Cyber incidents 2023
At the beginning of 2021, the world realised that we had not completely put the unprecedented challenges of the previous year behind us. The healthcare industry continued to battle the COVID-19 pandemic, whilst suffering in parallel with increasingly sophisticated cyber attacks. The ransomware attackers that propagated in 2020 are as rife as ever, illustrated by the increasingly damaging techniques and processes employed.
In VMware’s Global Incident Response Threat Report, it was reported that cybercriminals now use the method of manipulating reality in their attempts to execute cyber-attacks. And, as a result of increasing remote-work environments over the last two years, around 32% of attackers are using business communication platforms such as Microsoft Teams, Zoom and Teams, to navigate around an environment and launch sophisticated attacks.
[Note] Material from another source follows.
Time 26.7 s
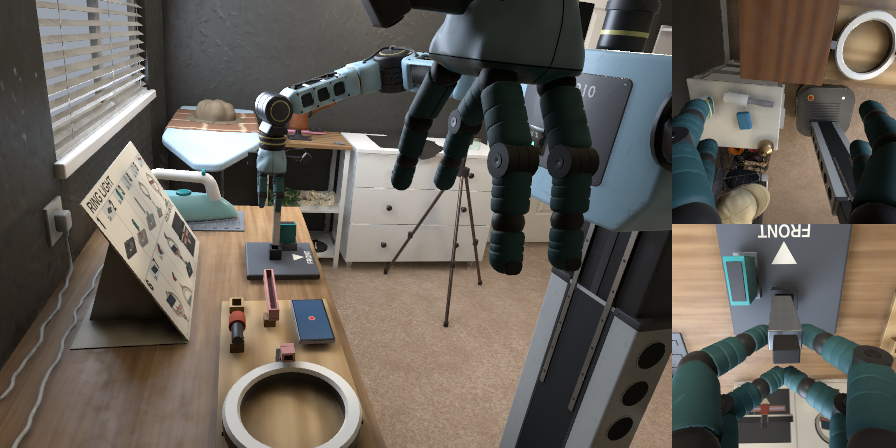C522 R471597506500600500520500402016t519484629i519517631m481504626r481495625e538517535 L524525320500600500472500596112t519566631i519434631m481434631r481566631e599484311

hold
This year’s Verizon report is the biggest one yet, with the Verizon team analysing 23,896 security incidents, of which, 5,212 were confirmed data breaches.
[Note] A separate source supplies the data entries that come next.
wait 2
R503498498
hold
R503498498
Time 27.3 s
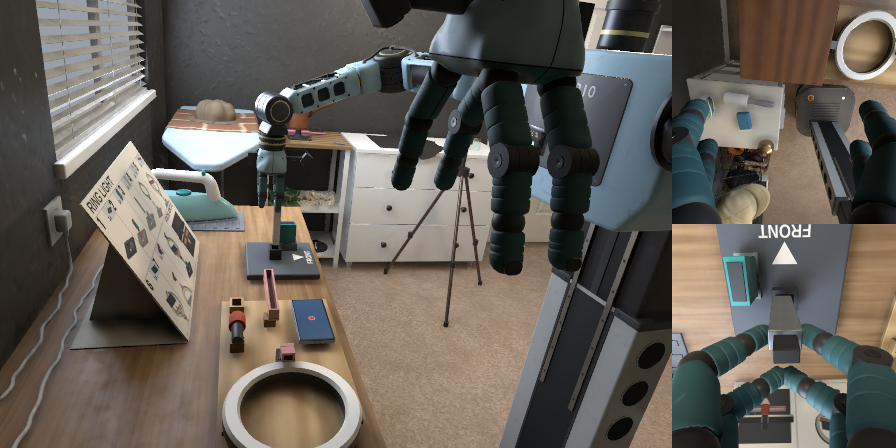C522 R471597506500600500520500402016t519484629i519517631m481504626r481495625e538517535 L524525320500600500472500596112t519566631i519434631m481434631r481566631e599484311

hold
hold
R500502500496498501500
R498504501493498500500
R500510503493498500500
But what is a cyber-incident? And when should you report it?
According to the National Cyber Security Centre (NCSC), A cyber incident is:
“a breach of a system’s security policy in order to affect its integrity or availability and/or the unauthorised access or attempted access to a system or systems; in line with the Computer Misuse Act (1990).”
Out of the 819 cyber-incidents reported to the FCA in 2018, 93 were confirmed as a type of cyber-attack such as DDoS, Malware or Ransomware of which the majority, not surprisingly, were phishing attacks. However, the most frequent incidents at 174 out of 819, were third-party failures.
I found this article dating back to April 2017 which refers specifically to the issue of UK firms not being prepared for third-party failures and at the same time having an over-reliance on third parties. This figure seems to suggest that not a lot has improved here although, in the 2 years since this article, I would say that businesses have been further pushed towards third party cloud services as that industry has grown, so the important takeaway here is that management of third-party suppliers is in need of improvement. For a full review of how to manage your suppliers, I suggest you read our supply chain security guide.
The second highest cause of cyber-incidents at 157 were issues with hardware and software, which cause service disruption. Again, reliance on third parties and third-party products and services is an area of security risk to be managed.
When to report a cyber-incident
Creating an incident response plan can help you to strategize your communication plans in the event of an incident. When to report a cyber incident and who to, varies depending on the consequences of the event and the industry.
Operators of Essential Services (OES) fall under the Network and Information Systems (NIS) Regulations along with other services critical to the economy and wider society such as water, transport, energy, healthcare and Digital infrastructure. NIS regulations came into force in May 2018 just before GDPR, though with a lot less fanfare.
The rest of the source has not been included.